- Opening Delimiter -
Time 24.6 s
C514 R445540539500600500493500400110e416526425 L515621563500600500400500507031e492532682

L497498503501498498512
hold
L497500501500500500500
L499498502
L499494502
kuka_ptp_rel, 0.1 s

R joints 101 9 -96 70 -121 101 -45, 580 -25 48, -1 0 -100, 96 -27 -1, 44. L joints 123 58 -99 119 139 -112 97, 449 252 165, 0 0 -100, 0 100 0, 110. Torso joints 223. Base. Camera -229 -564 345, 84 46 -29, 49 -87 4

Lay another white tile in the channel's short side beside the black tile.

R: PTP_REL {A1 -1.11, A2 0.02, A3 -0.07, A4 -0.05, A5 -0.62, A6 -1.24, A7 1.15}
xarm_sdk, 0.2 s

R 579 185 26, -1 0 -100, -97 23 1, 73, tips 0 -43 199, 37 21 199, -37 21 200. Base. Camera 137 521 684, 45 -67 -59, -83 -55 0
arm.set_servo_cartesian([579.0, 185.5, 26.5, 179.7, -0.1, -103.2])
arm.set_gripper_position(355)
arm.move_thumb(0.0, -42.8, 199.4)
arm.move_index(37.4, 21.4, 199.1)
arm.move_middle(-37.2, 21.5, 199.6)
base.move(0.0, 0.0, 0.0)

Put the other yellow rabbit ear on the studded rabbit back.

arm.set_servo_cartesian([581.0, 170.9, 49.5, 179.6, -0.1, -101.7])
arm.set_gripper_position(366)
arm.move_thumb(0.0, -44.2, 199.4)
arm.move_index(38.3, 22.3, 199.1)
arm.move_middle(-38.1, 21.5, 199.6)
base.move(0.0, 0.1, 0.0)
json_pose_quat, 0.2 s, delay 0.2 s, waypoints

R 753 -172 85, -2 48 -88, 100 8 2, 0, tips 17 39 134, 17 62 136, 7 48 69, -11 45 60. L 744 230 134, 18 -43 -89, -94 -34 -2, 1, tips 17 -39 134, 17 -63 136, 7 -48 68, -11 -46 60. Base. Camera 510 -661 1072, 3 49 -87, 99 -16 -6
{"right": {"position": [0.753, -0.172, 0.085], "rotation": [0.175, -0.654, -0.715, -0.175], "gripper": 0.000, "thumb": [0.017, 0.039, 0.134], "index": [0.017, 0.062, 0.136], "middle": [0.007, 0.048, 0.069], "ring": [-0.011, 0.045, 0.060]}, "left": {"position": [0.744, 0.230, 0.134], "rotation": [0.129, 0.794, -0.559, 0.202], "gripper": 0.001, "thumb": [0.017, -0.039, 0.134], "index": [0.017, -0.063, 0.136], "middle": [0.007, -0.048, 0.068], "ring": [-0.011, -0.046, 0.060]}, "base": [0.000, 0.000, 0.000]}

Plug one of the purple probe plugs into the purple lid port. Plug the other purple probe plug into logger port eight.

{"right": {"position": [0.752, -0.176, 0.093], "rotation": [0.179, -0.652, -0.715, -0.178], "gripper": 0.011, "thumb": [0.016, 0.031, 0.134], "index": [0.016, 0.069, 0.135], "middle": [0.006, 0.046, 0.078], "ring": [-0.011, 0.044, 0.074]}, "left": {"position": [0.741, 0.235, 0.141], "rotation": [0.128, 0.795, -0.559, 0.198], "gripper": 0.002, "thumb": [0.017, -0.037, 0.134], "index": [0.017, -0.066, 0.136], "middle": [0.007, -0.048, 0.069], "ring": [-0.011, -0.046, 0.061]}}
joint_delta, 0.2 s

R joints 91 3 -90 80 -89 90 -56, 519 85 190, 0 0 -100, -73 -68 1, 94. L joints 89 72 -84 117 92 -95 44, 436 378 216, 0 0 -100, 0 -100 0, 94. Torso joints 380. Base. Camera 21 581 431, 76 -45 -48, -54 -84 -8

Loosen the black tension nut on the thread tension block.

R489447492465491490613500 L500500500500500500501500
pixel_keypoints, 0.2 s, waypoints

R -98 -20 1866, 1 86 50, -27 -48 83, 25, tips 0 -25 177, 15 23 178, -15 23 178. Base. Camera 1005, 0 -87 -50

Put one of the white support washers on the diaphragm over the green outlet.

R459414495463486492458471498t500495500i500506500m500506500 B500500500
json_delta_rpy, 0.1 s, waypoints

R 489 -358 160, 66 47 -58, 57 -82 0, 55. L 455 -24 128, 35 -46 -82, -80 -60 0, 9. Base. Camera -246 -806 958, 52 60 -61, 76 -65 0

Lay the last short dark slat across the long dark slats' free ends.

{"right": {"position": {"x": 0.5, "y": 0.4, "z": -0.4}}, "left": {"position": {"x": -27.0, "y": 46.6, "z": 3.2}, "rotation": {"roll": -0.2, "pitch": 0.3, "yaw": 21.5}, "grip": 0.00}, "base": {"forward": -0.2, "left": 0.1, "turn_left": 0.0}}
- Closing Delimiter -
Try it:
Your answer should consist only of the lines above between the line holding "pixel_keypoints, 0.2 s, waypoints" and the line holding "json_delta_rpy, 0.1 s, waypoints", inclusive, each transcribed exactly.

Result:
pixel_keypoints, 0.2 s, waypoints

R -98 -20 1866, 1 86 50, -27 -48 83, 25, tips 0 -25 177, 15 23 178, -15 23 178. Base. Camera 1005, 0 -87 -50

Put one of the white support washers on the diaphragm over the green outlet.

R459414495463486492458471498t500495500i500506500m500506500 B500500500
json_delta_rpy, 0.1 s, waypoints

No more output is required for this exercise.